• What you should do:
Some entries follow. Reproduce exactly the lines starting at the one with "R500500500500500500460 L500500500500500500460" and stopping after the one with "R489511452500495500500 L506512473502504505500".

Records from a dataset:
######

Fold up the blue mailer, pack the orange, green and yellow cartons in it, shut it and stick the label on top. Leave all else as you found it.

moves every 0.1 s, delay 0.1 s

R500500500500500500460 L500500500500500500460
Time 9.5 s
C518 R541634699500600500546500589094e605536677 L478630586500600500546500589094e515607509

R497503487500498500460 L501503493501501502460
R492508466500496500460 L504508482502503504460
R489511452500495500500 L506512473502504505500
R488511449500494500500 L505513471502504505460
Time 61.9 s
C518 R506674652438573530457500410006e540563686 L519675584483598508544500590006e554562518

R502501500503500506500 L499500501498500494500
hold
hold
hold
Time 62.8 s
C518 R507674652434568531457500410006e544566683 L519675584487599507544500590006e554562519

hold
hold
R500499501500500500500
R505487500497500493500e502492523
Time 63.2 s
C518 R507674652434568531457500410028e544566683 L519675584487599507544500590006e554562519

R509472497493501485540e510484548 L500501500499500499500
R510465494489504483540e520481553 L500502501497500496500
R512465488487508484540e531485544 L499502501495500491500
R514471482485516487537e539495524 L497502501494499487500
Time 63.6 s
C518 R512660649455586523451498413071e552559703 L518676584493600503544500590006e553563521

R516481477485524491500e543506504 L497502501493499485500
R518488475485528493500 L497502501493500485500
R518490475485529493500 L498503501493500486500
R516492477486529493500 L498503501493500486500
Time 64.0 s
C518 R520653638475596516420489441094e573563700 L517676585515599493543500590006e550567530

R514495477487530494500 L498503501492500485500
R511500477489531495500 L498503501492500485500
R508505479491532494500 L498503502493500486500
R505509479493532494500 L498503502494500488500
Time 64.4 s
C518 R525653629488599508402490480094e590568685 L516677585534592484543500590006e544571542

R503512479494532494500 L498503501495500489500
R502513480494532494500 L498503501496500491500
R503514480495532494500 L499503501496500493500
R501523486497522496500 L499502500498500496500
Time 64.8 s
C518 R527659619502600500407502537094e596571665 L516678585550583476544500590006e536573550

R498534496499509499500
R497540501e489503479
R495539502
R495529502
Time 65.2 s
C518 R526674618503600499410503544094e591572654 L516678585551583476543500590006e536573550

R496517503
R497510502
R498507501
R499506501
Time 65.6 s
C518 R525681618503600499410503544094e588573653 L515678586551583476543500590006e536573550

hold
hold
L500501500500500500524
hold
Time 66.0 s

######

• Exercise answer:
R500500500500500500460 L500500500500500500460
Time 9.5 s
C518 R541634699500600500546500589094e605536677 L478630586500600500546500589094e515607509

R497503487500498500460 L501503493501501502460
R492508466500496500460 L504508482502503504460
R489511452500495500500 L506512473502504505500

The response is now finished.